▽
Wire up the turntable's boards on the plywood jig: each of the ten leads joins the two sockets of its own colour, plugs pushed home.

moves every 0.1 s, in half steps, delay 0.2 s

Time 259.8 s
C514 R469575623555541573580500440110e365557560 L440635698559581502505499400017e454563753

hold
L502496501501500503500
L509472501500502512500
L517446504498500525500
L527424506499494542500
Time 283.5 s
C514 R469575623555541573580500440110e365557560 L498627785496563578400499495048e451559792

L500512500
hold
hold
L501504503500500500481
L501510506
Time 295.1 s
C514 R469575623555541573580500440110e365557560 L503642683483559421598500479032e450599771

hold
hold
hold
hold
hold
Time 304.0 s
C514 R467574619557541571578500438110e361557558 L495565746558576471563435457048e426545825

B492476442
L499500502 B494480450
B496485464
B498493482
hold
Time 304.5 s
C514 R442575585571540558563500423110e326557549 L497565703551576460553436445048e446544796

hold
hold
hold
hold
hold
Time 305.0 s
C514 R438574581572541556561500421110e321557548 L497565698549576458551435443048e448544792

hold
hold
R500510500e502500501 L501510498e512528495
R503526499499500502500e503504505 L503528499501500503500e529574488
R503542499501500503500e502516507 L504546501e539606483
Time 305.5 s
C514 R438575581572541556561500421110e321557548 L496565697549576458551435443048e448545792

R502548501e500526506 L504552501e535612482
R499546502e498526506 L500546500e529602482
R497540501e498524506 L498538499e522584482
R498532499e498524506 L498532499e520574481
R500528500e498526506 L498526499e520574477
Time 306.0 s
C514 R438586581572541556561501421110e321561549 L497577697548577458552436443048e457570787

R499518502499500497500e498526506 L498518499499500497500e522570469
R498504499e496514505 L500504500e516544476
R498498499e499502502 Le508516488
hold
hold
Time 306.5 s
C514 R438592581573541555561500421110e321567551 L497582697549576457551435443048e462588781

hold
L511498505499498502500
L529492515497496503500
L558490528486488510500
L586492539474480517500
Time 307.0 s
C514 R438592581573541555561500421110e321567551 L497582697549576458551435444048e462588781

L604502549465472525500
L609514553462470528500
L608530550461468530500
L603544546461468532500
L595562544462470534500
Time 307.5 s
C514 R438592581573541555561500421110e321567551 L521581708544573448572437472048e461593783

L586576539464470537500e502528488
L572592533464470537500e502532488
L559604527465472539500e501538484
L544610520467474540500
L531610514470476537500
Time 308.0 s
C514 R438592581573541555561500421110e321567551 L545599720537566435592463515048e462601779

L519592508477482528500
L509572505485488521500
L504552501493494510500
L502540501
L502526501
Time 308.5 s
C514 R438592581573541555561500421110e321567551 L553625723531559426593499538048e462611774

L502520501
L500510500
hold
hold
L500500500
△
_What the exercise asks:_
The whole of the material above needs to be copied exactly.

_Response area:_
Wire up the turntable's boards on the plywood jig: each of the ten leads joins the two sockets of its own colour, plugs pushed home.

moves every 0.1 s, in half steps, delay 0.2 s

Time 259.8 s
C514 R469575623555541573580500440110e365557560 L440635698559581502505499400017e454563753

hold
L502496501501500503500
L509472501500502512500
L517446504498500525500
L527424506499494542500
Time 283.5 s
C514 R469575623555541573580500440110e365557560 L498627785496563578400499495048e451559792

L500512500
hold
hold
L501504503500500500481
L501510506
Time 295.1 s
C514 R469575623555541573580500440110e365557560 L503642683483559421598500479032e450599771

hold
hold
hold
hold
hold
Time 304.0 s
C514 R467574619557541571578500438110e361557558 L495565746558576471563435457048e426545825

B492476442
L499500502 B494480450
B496485464
B498493482
hold
Time 304.5 s
C514 R442575585571540558563500423110e326557549 L497565703551576460553436445048e446544796

hold
hold
hold
hold
hold
Time 305.0 s
C514 R438574581572541556561500421110e321557548 L497565698549576458551435443048e448544792

hold
hold
R500510500e502500501 L501510498e512528495
R503526499499500502500e503504505 L503528499501500503500e529574488
R503542499501500503500e502516507 L504546501e539606483
Time 305.5 s
C514 R438575581572541556561500421110e321557548 L496565697549576458551435443048e448545792

R502548501e500526506 L504552501e535612482
R499546502e498526506 L500546500e529602482
R497540501e498524506 L498538499e522584482
R498532499e498524506 L498532499e520574481
R500528500e498526506 L498526499e520574477
Time 306.0 s
C514 R438586581572541556561501421110e321561549 L497577697548577458552436443048e457570787

R499518502499500497500e498526506 L498518499499500497500e522570469
R498504499e496514505 L500504500e516544476
R498498499e499502502 Le508516488
hold
hold
Time 306.5 s
C514 R438592581573541555561500421110e321567551 L497582697549576457551435443048e462588781

hold
L511498505499498502500
L529492515497496503500
L558490528486488510500
L586492539474480517500
Time 307.0 s
C514 R438592581573541555561500421110e321567551 L497582697549576458551435444048e462588781

L604502549465472525500
L609514553462470528500
L608530550461468530500
L603544546461468532500
L595562544462470534500
Time 307.5 s
C514 R438592581573541555561500421110e321567551 L521581708544573448572437472048e461593783

L586576539464470537500e502528488
L572592533464470537500e502532488
L559604527465472539500e501538484
L544610520467474540500
L531610514470476537500
Time 308.0 s
C514 R438592581573541555561500421110e321567551 L545599720537566435592463515048e462601779

L519592508477482528500
L509572505485488521500
L504552501493494510500
L502540501
L502526501
Time 308.5 s
C514 R438592581573541555561500421110e321567551 L553625723531559426593499538048e462611774

L502520501
L500510500
hold
hold
L500500500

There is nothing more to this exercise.